公立病院に関する財政措置、最終報告まとまる(2008年11月25日CBニュース)

 過疎地の公立病院などに対する国の財政支援などを議論している総務省の「公立病院に関する財政措置のあり方等検討会」(座長=持田信樹・東大大学院教授)は11月25日の第6回会合で、最終報告書を取りまとめた。過疎地の医療や産科、小児科、救急医療など、いわゆる「不採算医療」については、「診療報酬上の措置と財政上の措置(地方交付税、国庫負担金など)の適切な組み合わせにより、医療提供体制を確保すべき」とした上で、今後の財政措置は「充実の方向で対処すべき」としている。
(略)
 このうち、過疎地の医療を充実させるための財政措置としては、「不採算地区病院の運営費」と「過疎地における施設整備費」を挙げており、「不採算地区病院の運営費」については、「不採算地区病院に関する特別交付税の適用要件などについて、次の通り改正すべき」とした。
 具体的には、▽規模要件については、現行の「病床数100床未満かつ1日平均外来患者数200人未満」などに代え、財政措置の対象となる病院の範囲の拡大を図る▽地域要件については、現行の「当該市町村内に他の一般病院が所在しないこと」などに代えて、例えば、自動車での移動時間が30分以上掛かる距離にある―など、要件を緩和することを求めている。
(略)
■産科・小児・救急、「措置の水準の充実を図るべき」
 産科、小児科、救急医療に関する財政措置としては、公立病院に勤務する医師の人件費について、国家公務員である勤務医の給与が09年度以降に改善されることに合わせ、「公立病院に勤務する医師についても、地方公共団体において適切に対応できるよう、所要の地方財政措置を講じるべき」とした。

 産科・小児科に関しては、「周産期医療と小児医療病床に関する特別交付税措置について、地方公共団体における一般会計などからの繰出金の実態を踏まえ、措置の水準の充実を図るべき」とした。

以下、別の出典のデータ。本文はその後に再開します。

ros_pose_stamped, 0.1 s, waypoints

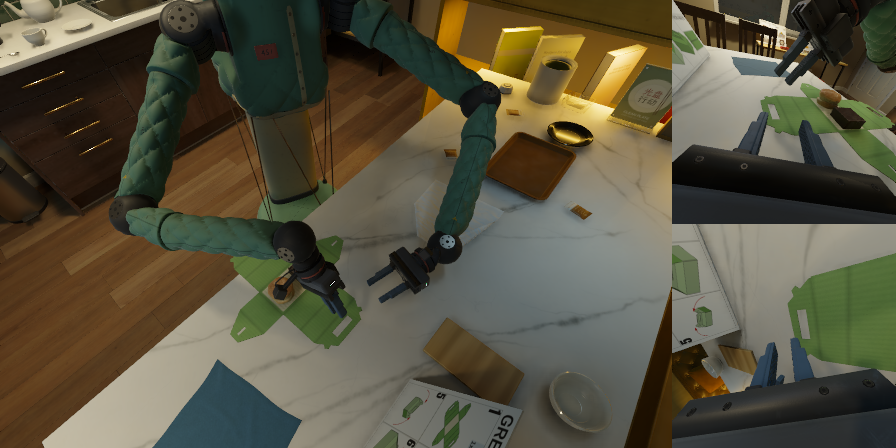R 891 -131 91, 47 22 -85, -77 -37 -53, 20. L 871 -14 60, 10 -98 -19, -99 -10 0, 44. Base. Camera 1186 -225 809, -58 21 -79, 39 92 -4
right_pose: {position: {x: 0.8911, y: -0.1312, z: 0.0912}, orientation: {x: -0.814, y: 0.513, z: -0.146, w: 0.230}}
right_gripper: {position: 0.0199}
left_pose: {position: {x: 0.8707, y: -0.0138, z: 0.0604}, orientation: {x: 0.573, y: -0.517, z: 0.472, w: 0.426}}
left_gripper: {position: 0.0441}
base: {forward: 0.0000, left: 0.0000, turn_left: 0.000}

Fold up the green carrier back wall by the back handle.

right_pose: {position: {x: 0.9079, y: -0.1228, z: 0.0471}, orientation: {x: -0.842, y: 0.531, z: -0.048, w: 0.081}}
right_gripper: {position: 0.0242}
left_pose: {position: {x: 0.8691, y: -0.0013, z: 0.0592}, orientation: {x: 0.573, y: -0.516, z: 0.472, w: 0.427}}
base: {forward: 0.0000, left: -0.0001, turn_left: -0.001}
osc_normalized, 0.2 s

救急医療に関しても、09年度以降に実施される救急医療への国庫補助制度を踏まえ、「措置の水準の充実を図るべき」としている。
(略)
 また、「公立病院改革推進に関する措置」では、病床数に応じた普通交付税措置に際し、09年度以降の各病院の病床利用率の状況を反映することについて、「検討を進める」としたほか、「11年度以降の普通交付税算定における反映に向け、その内容・程度、具体的な実施時期、移行措置などについて、慎重に検討の上、結論を得るべき」とした。
 具体例として、報告書では「病床利用率が90%を超える部分については反映の対象外とするなど、救急患者の受け入れなどに備えた政策的空床保持の必要性に配慮する措置を検討するとともに、小規模病院においては、必ずしも病床規模に比例しない固定経費的な財政需要が相対的に多額に上ることを踏まえつつ、過疎地の不採算地区病院に関する財政措置について全体として必要な配慮を行うべき」などと求めている。

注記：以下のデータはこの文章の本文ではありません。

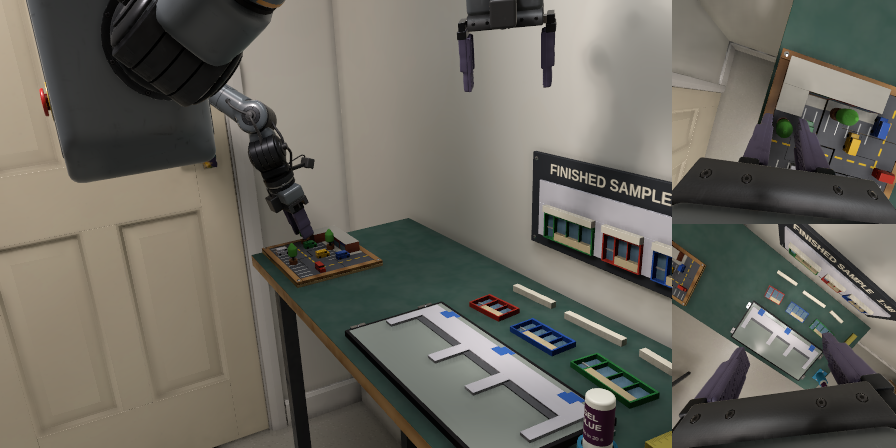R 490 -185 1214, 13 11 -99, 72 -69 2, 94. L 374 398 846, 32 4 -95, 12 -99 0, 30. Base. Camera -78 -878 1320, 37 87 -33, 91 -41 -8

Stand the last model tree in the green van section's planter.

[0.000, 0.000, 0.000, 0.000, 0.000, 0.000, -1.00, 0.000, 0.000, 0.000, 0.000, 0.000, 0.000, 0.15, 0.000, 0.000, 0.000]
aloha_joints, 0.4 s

やや総花的な総務省はともかく厚労省の方針を好意的に捉えるならば「小児科、産科は需要の多い都市部へ、地方は老年期医療へ特化を」といった医療の分業制度推進とも見て取れるのですが、現実問題としては果たしてどうなのでしょうか?
患者の側から多かれ少なかれ誤解されていることですが、医者を筆頭とした医療スタッフは肩書きが同じであれば同じ仕事が出来るというわけではないし、同じ内科医、外科医と言っても出来ること、出来ないことは一人一人異なります。
それだけ医療というものは専門性によってかなり細分化されているわけですが、これらは単に技能の差のみならず従事するスタッフの性格・行動の差としても現れてくるものです。
ごく大雑把な傾向として言えば、例えば救急や外科系などの担当スタッフは見るからにせっかちな人間が多い一方で、慢性期疾患を扱う内科系などではゆったり構えたタイプが多いと言ったことですが、これは朱に交われば赤くなるということもあるし、そもそも性格的に合う分野を専門として選択する者が多いという当たり前の行動に伴う結果でしょう。

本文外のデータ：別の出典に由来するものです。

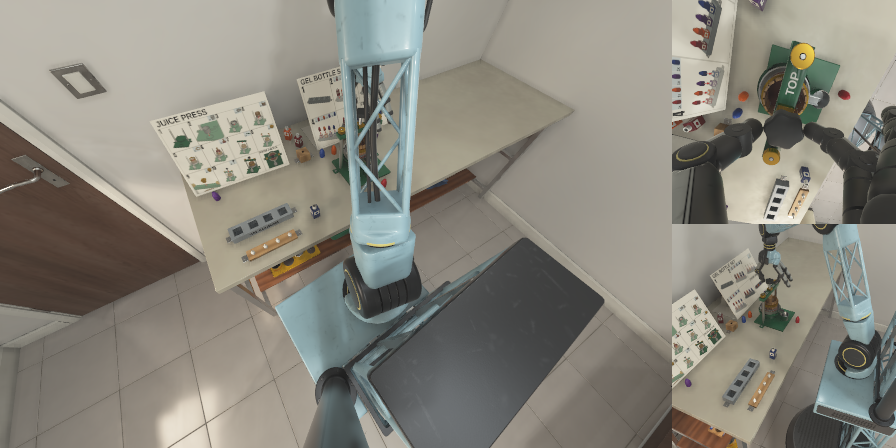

医師であれコメディカルスタッフであれ急性期の仕事に慣れた人間は慢性期の仕事は肌合いに合わないし、慢性期で長年過ごしてきた人間にとって急性期の仕事はついていけないといった塩梅で、病院の診療科を再編すると言うことはすなわちそこに集まるスタッフの顔ぶれを決める、ひいては病院の性格を決めるということに直接つながってくる訳です。
早い話が急性期病院と療養型病床の間に存在する医療の差(優劣ではなく、違い)も主に保険点数設定など医療制度の差に由来するかのように言われていますが、むしろ主因となっているのはそれぞれの施設にいるスタッフの行動パターンの差ですよ。
今までの日本の中小病院はともすれば何でもありのミニデパート化して何をするにも中途半端だったのは確かな一方、逆に言えば中のスタッフの多様性を維持する効果はあったのですが、再編と集約化によって病院ごとの役割分担が明確化され、どんどん同じ傾向のスタッフだけが集積するようになってとどうなるでしょう?
世の中には患者の体力の許す限りひたすら病気を切りまくる医者も必要ですし、最後の瞬間を楽に看取る技術に長けた医者も必要なのは当然ですが、この町の病院にはブラックジャックばかり、隣町の病院にはドクターキリコばかりとなれば何だかバランスが悪いなと思いませんか。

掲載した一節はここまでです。